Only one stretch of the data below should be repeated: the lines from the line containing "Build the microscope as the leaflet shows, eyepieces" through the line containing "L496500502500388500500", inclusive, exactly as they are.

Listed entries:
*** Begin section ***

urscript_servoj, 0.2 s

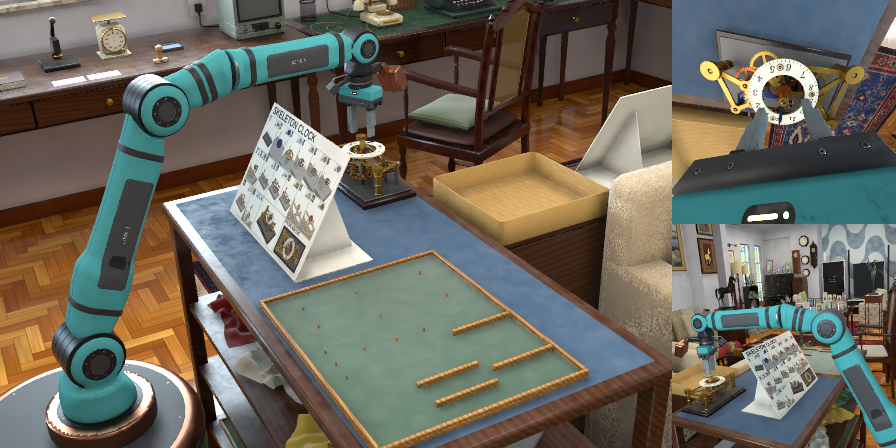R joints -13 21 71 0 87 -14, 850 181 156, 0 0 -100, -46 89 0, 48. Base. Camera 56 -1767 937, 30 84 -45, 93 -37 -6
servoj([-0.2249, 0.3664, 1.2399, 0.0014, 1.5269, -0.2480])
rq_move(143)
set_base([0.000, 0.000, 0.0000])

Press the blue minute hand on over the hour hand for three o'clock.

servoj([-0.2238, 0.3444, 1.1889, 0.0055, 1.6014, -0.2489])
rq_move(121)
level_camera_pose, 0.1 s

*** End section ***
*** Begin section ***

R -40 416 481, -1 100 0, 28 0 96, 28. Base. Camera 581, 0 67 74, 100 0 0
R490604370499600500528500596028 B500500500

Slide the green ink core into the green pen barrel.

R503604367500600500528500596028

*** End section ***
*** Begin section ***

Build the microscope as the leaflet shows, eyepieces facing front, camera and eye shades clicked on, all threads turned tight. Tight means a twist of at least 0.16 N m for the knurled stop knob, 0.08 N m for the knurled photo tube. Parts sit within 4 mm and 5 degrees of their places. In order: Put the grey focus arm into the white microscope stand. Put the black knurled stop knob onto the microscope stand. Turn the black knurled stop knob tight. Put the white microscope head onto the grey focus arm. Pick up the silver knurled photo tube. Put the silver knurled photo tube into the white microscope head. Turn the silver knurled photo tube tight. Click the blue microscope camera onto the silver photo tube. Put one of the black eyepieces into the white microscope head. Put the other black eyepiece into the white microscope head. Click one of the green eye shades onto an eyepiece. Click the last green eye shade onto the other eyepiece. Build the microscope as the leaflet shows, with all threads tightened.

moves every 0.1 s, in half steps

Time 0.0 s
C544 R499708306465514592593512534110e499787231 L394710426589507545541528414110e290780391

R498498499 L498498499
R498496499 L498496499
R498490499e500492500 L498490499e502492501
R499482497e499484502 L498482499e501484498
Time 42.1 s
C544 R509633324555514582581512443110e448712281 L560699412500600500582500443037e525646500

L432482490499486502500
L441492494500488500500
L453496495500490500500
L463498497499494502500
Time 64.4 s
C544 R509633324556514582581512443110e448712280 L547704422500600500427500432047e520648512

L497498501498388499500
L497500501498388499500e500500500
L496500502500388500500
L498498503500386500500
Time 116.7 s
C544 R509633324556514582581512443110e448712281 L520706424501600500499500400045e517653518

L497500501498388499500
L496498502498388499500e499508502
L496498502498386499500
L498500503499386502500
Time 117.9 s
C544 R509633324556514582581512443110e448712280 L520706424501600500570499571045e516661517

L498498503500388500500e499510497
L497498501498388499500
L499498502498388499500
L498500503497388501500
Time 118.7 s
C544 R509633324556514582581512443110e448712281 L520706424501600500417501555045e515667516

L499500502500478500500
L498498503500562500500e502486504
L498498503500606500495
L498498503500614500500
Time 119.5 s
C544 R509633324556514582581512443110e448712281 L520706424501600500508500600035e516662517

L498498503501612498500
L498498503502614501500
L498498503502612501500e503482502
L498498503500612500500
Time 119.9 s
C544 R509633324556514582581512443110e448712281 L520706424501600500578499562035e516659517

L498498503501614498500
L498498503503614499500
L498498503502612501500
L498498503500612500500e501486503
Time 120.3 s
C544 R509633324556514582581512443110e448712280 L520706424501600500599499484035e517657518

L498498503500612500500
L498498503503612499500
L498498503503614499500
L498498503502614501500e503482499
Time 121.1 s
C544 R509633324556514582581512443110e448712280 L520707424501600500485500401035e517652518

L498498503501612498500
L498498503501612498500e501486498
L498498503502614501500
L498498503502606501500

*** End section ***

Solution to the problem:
Build the microscope as the leaflet shows, eyepieces facing front, camera and eye shades clicked on, all threads turned tight. Tight means a twist of at least 0.16 N m for the knurled stop knob, 0.08 N m for the knurled photo tube. Parts sit within 4 mm and 5 degrees of their places. In order: Put the grey focus arm into the white microscope stand. Put the black knurled stop knob onto the microscope stand. Turn the black knurled stop knob tight. Put the white microscope head onto the grey focus arm. Pick up the silver knurled photo tube. Put the silver knurled photo tube into the white microscope head. Turn the silver knurled photo tube tight. Click the blue microscope camera onto the silver photo tube. Put one of the black eyepieces into the white microscope head. Put the other black eyepiece into the white microscope head. Click one of the green eye shades onto an eyepiece. Click the last green eye shade onto the other eyepiece. Build the microscope as the leaflet shows, with all threads tightened.

moves every 0.1 s, in half steps

Time 0.0 s
C544 R499708306465514592593512534110e499787231 L394710426589507545541528414110e290780391

R498498499 L498498499
R498496499 L498496499
R498490499e500492500 L498490499e502492501
R499482497e499484502 L498482499e501484498
Time 42.1 s
C544 R509633324555514582581512443110e448712281 L560699412500600500582500443037e525646500

L432482490499486502500
L441492494500488500500
L453496495500490500500
L463498497499494502500
Time 64.4 s
C544 R509633324556514582581512443110e448712280 L547704422500600500427500432047e520648512

L497498501498388499500
L497500501498388499500e500500500
L496500502500388500500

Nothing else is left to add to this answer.